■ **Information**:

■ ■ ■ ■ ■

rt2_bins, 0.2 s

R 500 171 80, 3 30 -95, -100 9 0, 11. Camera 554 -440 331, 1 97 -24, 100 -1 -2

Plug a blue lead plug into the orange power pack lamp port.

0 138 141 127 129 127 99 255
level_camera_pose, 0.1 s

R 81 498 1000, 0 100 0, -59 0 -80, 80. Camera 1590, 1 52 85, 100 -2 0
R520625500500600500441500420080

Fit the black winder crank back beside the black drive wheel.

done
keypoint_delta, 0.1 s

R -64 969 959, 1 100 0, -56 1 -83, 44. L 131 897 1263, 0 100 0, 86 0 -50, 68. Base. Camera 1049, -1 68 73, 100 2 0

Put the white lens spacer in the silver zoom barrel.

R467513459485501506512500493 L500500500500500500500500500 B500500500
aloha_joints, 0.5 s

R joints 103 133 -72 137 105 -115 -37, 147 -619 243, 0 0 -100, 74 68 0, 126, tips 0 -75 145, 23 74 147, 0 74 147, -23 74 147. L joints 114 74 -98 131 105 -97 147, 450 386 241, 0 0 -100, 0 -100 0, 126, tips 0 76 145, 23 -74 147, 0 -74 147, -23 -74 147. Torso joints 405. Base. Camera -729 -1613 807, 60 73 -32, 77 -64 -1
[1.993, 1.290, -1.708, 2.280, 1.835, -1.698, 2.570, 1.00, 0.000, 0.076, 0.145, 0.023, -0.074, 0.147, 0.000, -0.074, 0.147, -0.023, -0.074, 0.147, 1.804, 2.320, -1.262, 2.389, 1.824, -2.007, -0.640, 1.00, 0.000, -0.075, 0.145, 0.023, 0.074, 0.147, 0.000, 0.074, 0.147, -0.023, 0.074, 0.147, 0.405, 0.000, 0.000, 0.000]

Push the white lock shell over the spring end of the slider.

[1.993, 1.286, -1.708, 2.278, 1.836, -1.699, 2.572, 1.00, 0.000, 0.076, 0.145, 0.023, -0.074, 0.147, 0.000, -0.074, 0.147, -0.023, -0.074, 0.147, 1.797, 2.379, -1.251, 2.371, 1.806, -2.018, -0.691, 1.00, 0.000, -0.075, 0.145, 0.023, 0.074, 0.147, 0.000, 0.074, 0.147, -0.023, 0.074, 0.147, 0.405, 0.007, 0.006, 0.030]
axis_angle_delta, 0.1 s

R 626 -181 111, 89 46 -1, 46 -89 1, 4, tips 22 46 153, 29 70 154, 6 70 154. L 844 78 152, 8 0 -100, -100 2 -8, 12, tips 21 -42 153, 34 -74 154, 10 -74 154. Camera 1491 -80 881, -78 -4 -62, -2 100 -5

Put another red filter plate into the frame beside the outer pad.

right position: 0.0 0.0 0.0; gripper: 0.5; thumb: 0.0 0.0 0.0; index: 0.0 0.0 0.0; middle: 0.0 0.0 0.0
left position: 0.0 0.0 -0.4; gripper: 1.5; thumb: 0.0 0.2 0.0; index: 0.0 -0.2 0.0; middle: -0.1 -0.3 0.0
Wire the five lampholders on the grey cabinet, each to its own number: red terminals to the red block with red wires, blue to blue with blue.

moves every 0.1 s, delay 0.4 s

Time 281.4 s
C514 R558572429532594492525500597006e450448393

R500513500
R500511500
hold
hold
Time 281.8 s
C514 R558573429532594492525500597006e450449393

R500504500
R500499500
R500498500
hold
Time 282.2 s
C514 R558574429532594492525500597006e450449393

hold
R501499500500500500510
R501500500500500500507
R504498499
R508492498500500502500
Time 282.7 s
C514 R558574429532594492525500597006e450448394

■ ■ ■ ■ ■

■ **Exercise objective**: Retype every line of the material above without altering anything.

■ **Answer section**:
rt2_bins, 0.2 s

R 500 171 80, 3 30 -95, -100 9 0, 11. Camera 554 -440 331, 1 97 -24, 100 -1 -2

Plug a blue lead plug into the orange power pack lamp port.

0 138 141 127 129 127 99 255
level_camera_pose, 0.1 s

R 81 498 1000, 0 100 0, -59 0 -80, 80. Camera 1590, 1 52 85, 100 -2 0
R520625500500600500441500420080

Fit the black winder crank back beside the black drive wheel.

done
keypoint_delta, 0.1 s

R -64 969 959, 1 100 0, -56 1 -83, 44. L 131 897 1263, 0 100 0, 86 0 -50, 68. Base. Camera 1049, -1 68 73, 100 2 0

Put the white lens spacer in the silver zoom barrel.

R467513459485501506512500493 L500500500500500500500500500 B500500500
aloha_joints, 0.5 s

R joints 103 133 -72 137 105 -115 -37, 147 -619 243, 0 0 -100, 74 68 0, 126, tips 0 -75 145, 23 74 147, 0 74 147, -23 74 147. L joints 114 74 -98 131 105 -97 147, 450 386 241, 0 0 -100, 0 -100 0, 126, tips 0 76 145, 23 -74 147, 0 -74 147, -23 -74 147. Torso joints 405. Base. Camera -729 -1613 807, 60 73 -32, 77 -64 -1
[1.993, 1.290, -1.708, 2.280, 1.835, -1.698, 2.570, 1.00, 0.000, 0.076, 0.145, 0.023, -0.074, 0.147, 0.000, -0.074, 0.147, -0.023, -0.074, 0.147, 1.804, 2.320, -1.262, 2.389, 1.824, -2.007, -0.640, 1.00, 0.000, -0.075, 0.145, 0.023, 0.074, 0.147, 0.000, 0.074, 0.147, -0.023, 0.074, 0.147, 0.405, 0.000, 0.000, 0.000]

Push the white lock shell over the spring end of the slider.

[1.993, 1.286, -1.708, 2.278, 1.836, -1.699, 2.572, 1.00, 0.000, 0.076, 0.145, 0.023, -0.074, 0.147, 0.000, -0.074, 0.147, -0.023, -0.074, 0.147, 1.797, 2.379, -1.251, 2.371, 1.806, -2.018, -0.691, 1.00, 0.000, -0.075, 0.145, 0.023, 0.074, 0.147, 0.000, 0.074, 0.147, -0.023, 0.074, 0.147, 0.405, 0.007, 0.006, 0.030]
axis_angle_delta, 0.1 s

R 626 -181 111, 89 46 -1, 46 -89 1, 4, tips 22 46 153, 29 70 154, 6 70 154. L 844 78 152, 8 0 -100, -100 2 -8, 12, tips 21 -42 153, 34 -74 154, 10 -74 154. Camera 1491 -80 881, -78 -4 -62, -2 100 -5

Put another red filter plate into the frame beside the outer pad.

right position: 0.0 0.0 0.0; gripper: 0.5; thumb: 0.0 0.0 0.0; index: 0.0 0.0 0.0; middle: 0.0 0.0 0.0
left position: 0.0 0.0 -0.4; gripper: 1.5; thumb: 0.0 0.2 0.0; index: 0.0 -0.2 0.0; middle: -0.1 -0.3 0.0
Wire the five lampholders on the grey cabinet, each to its own number: red terminals to the red block with red wires, blue to blue with blue.

moves every 0.1 s, delay 0.4 s

Time 281.4 s
C514 R558572429532594492525500597006e450448393

R500513500
R500511500
hold
hold
Time 281.8 s
C514 R558573429532594492525500597006e450449393

R500504500
R500499500
R500498500
hold
Time 282.2 s
C514 R558574429532594492525500597006e450449393

hold
R501499500500500500510
R501500500500500500507
R504498499
R508492498500500502500
Time 282.7 s
C514 R558574429532594492525500597006e450448394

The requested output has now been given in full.